グニャりと目の前の空間が歪み、厳めしく重厚でそして怪しげな扉が出現した。私が指を鳴らすと重厚な扉は音もなく開く。
「これはマグナス様。師自らのお出迎えありがたき幸せにございます。」
開いた扉の向こうでは送り込んだ魔物使いが深々と頭をたれていた。
「えーっと……。」
名前を呼ぼうとして言葉に詰まってしまった。
そういえば名前を聞いていない。とりあえず、魔物使いの勉強がどこまで進んだのか聞いてみるか。この場所では何だし、応接間に移動するか。
「詳しい話は向こうで聞こう。付いて来たまえ。」
応接室では向かい合わせに座り、男から詳しい事を聞くことにした。図書館を出てから何も言わずについてきたが寡黙な男なのだろうか?
「元気そうで何よりだ。で、どこまで使役できるようになったのか?」
「はい、この場所に入り私、グリーデンは自らの浅学さを理解致しました。そして、この場の偉大な知識に触れトロルまで使役することが可能になりました。」
(お、名前が判った。トロルの使役か、まぁ普通だな。他に何を使役できるのだろうか?)
「なるほど、よくわかった。グリーデンよ、他にどのようなものが使役できるのだ?」
「動物系なら大抵の動物は使役することが出来ます。魔獣系ならばキマイラが何とか使役できる程度です。」
魔獣系でキマイラが使役できるのなら、グリフォンを使役するのは問題あるまい。グリフォンを使っての輸送手段を設立することが可能だ。
それに動物の使役には問題が無いと言っていた。グリーデンに開墾の手伝いをやってもらうのも悪くない。
と、これからグリーデンにやってもらう事を色々考えていると逆にグリーデンから質問される。
「師よ。魔物使いについて伺いたいことがございます。

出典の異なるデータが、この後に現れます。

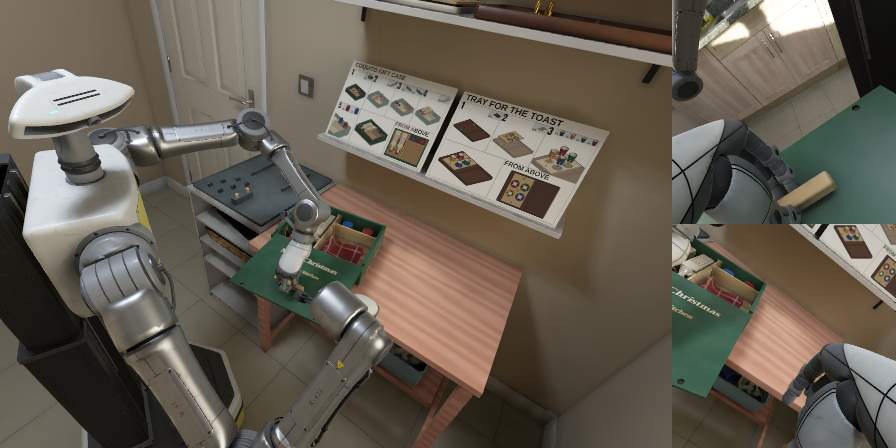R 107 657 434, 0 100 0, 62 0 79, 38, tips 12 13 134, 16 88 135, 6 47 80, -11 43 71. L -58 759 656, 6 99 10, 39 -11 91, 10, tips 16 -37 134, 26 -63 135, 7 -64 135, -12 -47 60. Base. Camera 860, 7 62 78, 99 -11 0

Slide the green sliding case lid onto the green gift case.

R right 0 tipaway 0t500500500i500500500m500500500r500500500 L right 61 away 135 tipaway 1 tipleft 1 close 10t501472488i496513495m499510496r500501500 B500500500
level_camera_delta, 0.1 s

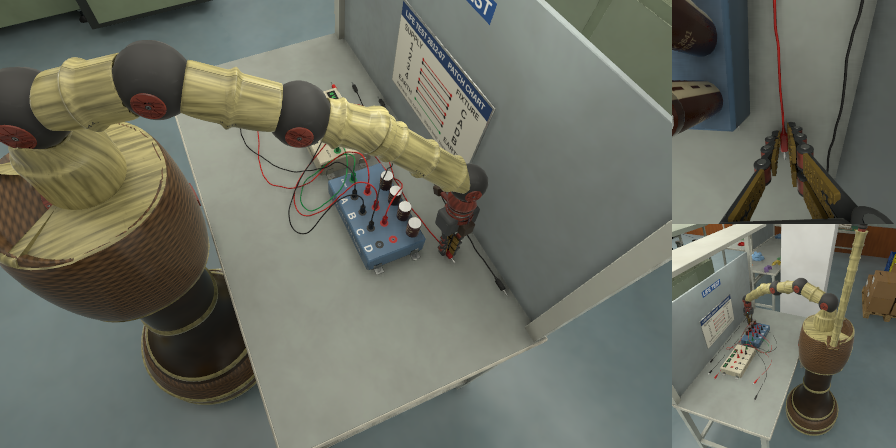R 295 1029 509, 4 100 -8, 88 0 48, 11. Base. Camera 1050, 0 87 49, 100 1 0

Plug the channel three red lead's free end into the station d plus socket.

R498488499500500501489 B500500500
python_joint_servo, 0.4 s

」
伺いたい事?
“深淵の図書館”でなら調べることが出来るはずなのだが、私自身が調べるのとグリーデンの様な他人が調べるのとでは違うのだろうか?
魔物使いとして優秀なグリーデンでは調べられない事なのだろうか?
「実は魔物使いの上級職に来訪者使いと言う職業がありますが、来訪者とは何でしょうか?」
来訪者と聞いて合点がいった。
“来訪者”はよそから来た者、つまり国外から来た者と言う意味でも使われる。
グリーデンはその意味で考えて判らなかったのだろう。
「グリーデンよ。この場合の来訪者とはこの世界の住人では無い者を指す。例えば、図書館の住民などの事だな。」
グリーデンは私のこの言葉を聞き恐怖で真っ青な顔になっていた。何か恐ろしいことがあるのだろうか?
「わが師よ。図書館の住人のような恐ろしい存在を私が使役するなど可能なのでしょうか?」
「いや、あの住人はお前が恐れるほどのものでは無いぞ?お前よりも弱いし。」
「へ?」
グリーデンは私の言葉に意外そうな顔をした。
彼にとって図書館の住人が何故恐怖の対象になったのだろうか?何らかの間違いや勘違いがある気がする。
今は異邦人を理解する者として指導するべきなのだろうが……まてよ、そう言えばグリーデンは私の事を“我が師”と呼んでいたな。いつの間にかグリーデンの師となっていたのか?
まぁ、細かい事はどうでもよい。
師であるならば、弟子を導くのは当然。むしろ義務だろう。
まずはグリーデンに何が怖いのかを聞くべきか?
「グリーデンよ。図書館の住人の何が恐ろしいのだ?」
「全て。でございます。あの得体のしれない者たち、特にあの不気味な不定形の生物がどんな悪意を持っているのか判りません。私も図書館であの者達について調べましたが、“何処へでも出現する”と言う能力を持つ以上、何時あの者がこの世界に現れるのかと考えると恐怖で体が震えます。」
どうやらグリーデンはあの者が万能なものでどの様なことも出来ると勘違いしている様だ。一見すると確かにそのように見えるし、それに近い能力は持っている。
しかし、だ。
「ふむ、正しくは“創造主が考えた何処へでも出現する”だな。この世界はその創造主によって作られた世界ではない。」
「では、あの者がやって来ることは?」
「ありえない。召喚する場合は別だけどね。」
グリーデンは考えが杞憂だった事に気が付いたのだろう。私の言葉にホッと胸をなでおろす。